Le 19 janvier 2026, les médias lettons ont révélé le démantèlement d’un réseau étendu d’informateurs liés aux services russes, actif sur le territoire letton. Selon les informations publiées, ce réseau collectait des données sur des ressortissants ukrainiens, des citoyens soutenant l’Ukraine, ainsi que sur les déplacements de matériel militaire. Les enquêteurs estiment également que les informateurs tentaient d’obtenir un accès à des sites industriels liés à la production de drones, un secteur considéré comme sensible pour la sécurité nationale.
Les autorités soulignent que les individus identifiés ne représentent qu’une fraction d’un dispositif plus large, utilisé par Moscou dans les pays baltes pour recueillir des renseignements militaires, surveiller les communautés pro-ukrainiennes et préparer d’éventuelles actions hybrides. Les détails de cette affaire ont été rendus publics dans une enquête consacrée à la découverte d’un réseau d’informateurs liés aux services spéciaux russes en Lettonie.
Les pays baltes au cœur de la stratégie hybride russe
Pour les services de sécurité, la Lettonie et plus largement les pays baltes figurent parmi les priorités du Kremlin en matière d’opérations hybrides et subversives. Les réseaux de renseignement russes s’appuient traditionnellement sur des relais locaux, souvent issus de milieux russophones, d’anciens espaces soviétiques ou de cercles idéologiquement favorables à Moscou. Cette « cinquième colonne » constitue un outil central pour la collecte d’informations et l’influence clandestine.
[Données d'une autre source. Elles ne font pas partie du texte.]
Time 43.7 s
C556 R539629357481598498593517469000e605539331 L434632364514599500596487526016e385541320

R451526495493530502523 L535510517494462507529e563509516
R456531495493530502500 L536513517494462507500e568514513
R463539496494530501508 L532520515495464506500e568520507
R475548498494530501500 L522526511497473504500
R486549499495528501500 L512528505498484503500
Dans le cas présent, l’organisation dite « Antifascistes de la Baltique » aurait été utilisée comme couverture pour surveiller les mouvements de matériel militaire, identifier des Ukrainiens et dresser des profils détaillés de personnes perçues comme hostiles à la politique russe. Les autorités estiment que ces données pouvaient servir non seulement à l’espionnage, mais aussi à l’établissement de listes ciblées, une méthode déjà observée dans d’autres opérations russes.
Une menace directe pour la sécurité intérieure et régionale
Les enquêteurs considèrent que cette activité ne relevait pas d’initiatives isolées, mais s’inscrivait dans une campagne structurée visant à affaiblir la sécurité des États soutenant l’Ukraine. La tentative d’infiltration de sites industriels sensibles illustre une volonté de s’en prendre aux capacités de production militaire et de perturber les chaînes de soutien à Kyiv.
Au-delà de la Lettonie, cette affaire met en lumière une menace plus large pour la stabilité régionale. Les autorités avertissent que de tels réseaux peuvent servir de base à des actions de sabotage, de désinformation ou d’intimidation, augmentant les risques de déstabilisation interne dans des pays pourtant éloignés du front ukrainien.
Un signal d’alerte pour l’Europe et l’OTAN
Pour les responsables de la sécurité, le démantèlement de ce réseau doit être interprété comme un signal d’intensification des activités subversives russes en Europe. Il renforce les appels à une coopération accrue entre les services de contre-espionnage des États membres de l’UE et de l’OTAN, ainsi qu’à un échange plus systématique d’informations sur les menaces hybrides.
L’affaire souligne enfin que la guerre menée par Moscou contre l’Ukraine dépasse largement le cadre territorial du conflit. Surveillance, espionnage et intimidation de communautés à l’étranger s’inscrivent dans une stratégie globale visant à affaiblir le soutien occidental. Face à cette réalité, les autorités européennes estiment que seule une réponse coordonnée, alliant sécurité intérieure, résilience informationnelle et unité politique, peut limiter l’impact de ces réseaux clandestins.